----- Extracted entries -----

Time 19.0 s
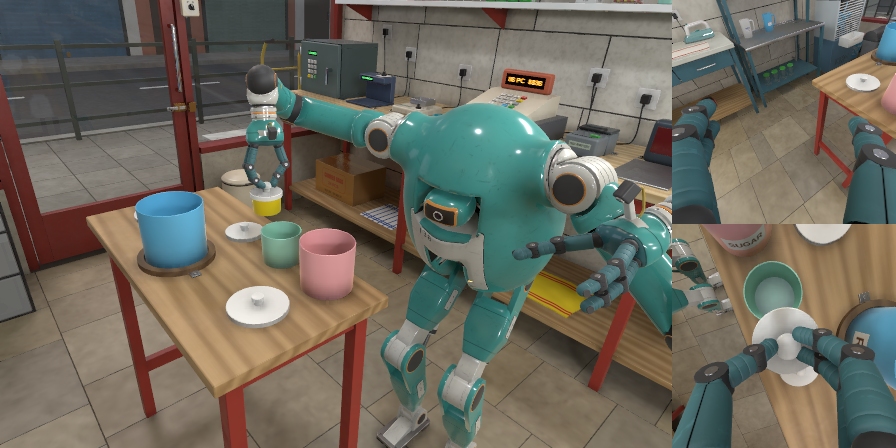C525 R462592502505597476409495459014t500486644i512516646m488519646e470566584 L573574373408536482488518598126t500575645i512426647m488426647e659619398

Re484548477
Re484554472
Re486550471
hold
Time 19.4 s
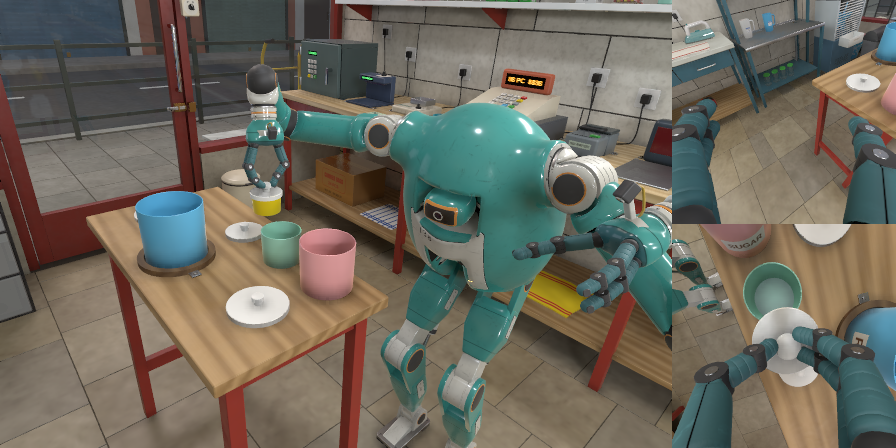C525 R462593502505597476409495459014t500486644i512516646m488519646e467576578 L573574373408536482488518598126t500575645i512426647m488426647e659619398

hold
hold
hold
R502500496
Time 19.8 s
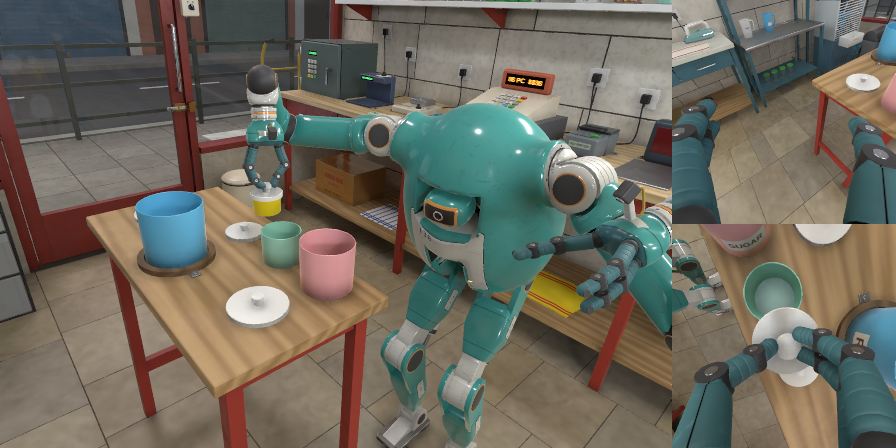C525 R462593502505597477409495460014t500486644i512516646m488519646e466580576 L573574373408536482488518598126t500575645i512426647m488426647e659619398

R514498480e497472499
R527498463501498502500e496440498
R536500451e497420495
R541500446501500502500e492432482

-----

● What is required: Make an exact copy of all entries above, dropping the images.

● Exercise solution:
Time 19.0 s
C525 R462592502505597476409495459014t500486644i512516646m488519646e470566584 L573574373408536482488518598126t500575645i512426647m488426647e659619398

Re484548477
Re484554472
Re486550471
hold
Time 19.4 s
C525 R462593502505597476409495459014t500486644i512516646m488519646e467576578 L573574373408536482488518598126t500575645i512426647m488426647e659619398

hold
hold
hold
R502500496
Time 19.8 s
C525 R462593502505597477409495460014t500486644i512516646m488519646e466580576 L573574373408536482488518598126t500575645i512426647m488426647e659619398

R514498480e497472499
R527498463501498502500e496440498
R536500451e497420495
R541500446501500502500e492432482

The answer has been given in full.